Tensão na Península Coreana: A Redução de Exercícios e a Inversão Diplomática

Outro alvo recente da ira presidencial foi a Coreia do Sul, uma das mais antigas e estratégicas aliadas dos EUA na Ásia. Pela primeira vez, Seul foi publicamente criticada por Trump devido à sua recusa em se envolver no conflito com o Irã. Como resposta, o presidente americano ordenou uma abrupta redução dos exercícios militares conjuntos, que estavam previstos para durar mais tempo. Justificou a decisão não apenas pelo custo das operações e pela alegação de que a Coreia do Sul não estaria disposta a auxiliar em uma “operação militar muito simples no Irã” apesar da proteção contra a Coreia do Norte, mas também pelo desejo de manter um bom relacionamento com Kim Jong-un. Essa postura revela uma paradoxal priorização, onde a cordialidade pessoal com um ditador é valorizada em detrimento da parceria com um aliado democrático de longa data, desconsiderando as complexas questões de segurança que há muito nortearam a política externa americana na região.

Implicações Estratégicas e a Erosão da Confiança Aliada

A forma como essas decisões são tomadas e comunicadas levanta preocupações profundas entre analistas internacionais. Dokyoung Koo, pesquisadora do Centro Scowcroft para Estratégia e Segurança do Atlantic Council, aponta que o aspecto mais alarmante não é a simples redução de exercícios militares, mas a total ausência de consulta prévia adequada a Seul. Anunciar uma mudança tão drástica no mesmo dia em que um exercício começa “fica aquém do respeito que os aliados deveriam esperar uns dos outros”, argumenta Koo. Esse modus operandi, pautado no ímpeto pessoal e em uma percepção de revanche, sem priorizar as questões de segurança que tradicionalmente guiam a política externa dos EUA, faz com que outros aliados se questionem sobre a confiabilidade de Washington. Na prática, essa abordagem tem invertido a ordem diplomática: aliados são desprezados, enquanto figuras como o tirano norte-coreano, historicamente alinhado com Rússia e China, são enaltecidas, gerando uma complexa e imprevisível teia de relações internacionais.
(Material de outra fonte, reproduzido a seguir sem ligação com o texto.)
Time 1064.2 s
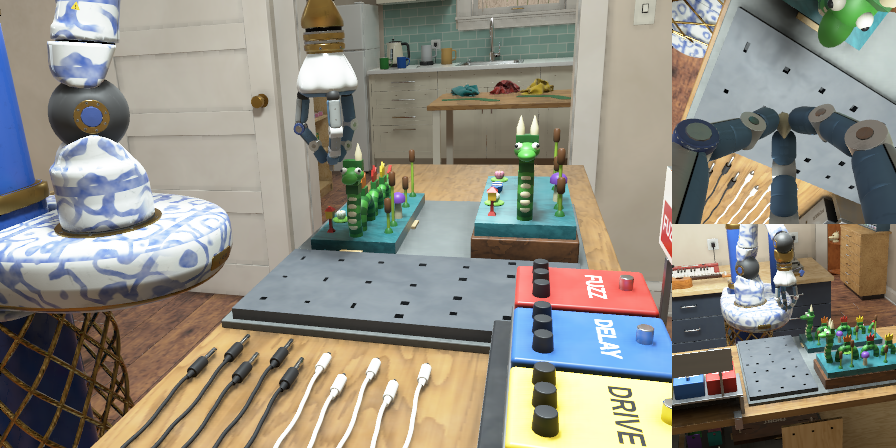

Conclusão: O Cenário Global Pós-Trump e a Reavaliação das Alianças

A política externa de Donald Trump representa uma guinada radical que tem desmantelado alianças sólidas e embaralhado a ordem global estabelecida. A retórica impulsiva e as ameaças diretas a parceiros estratégicos criam um ambiente de incerteza e forçam nações a reconsiderarem suas dependências e a buscarem novas configurações de segurança. O legado dessas ações pode ser uma redefinição permanente das relações internacionais, onde a confiança mútua é substituída por ceticismo, e a cooperação multilateral cede espaço a um unilateralismo pragmático, com consequências duradouras para a estabilidade global e a credibilidade dos Estados Unidos como líder mundial.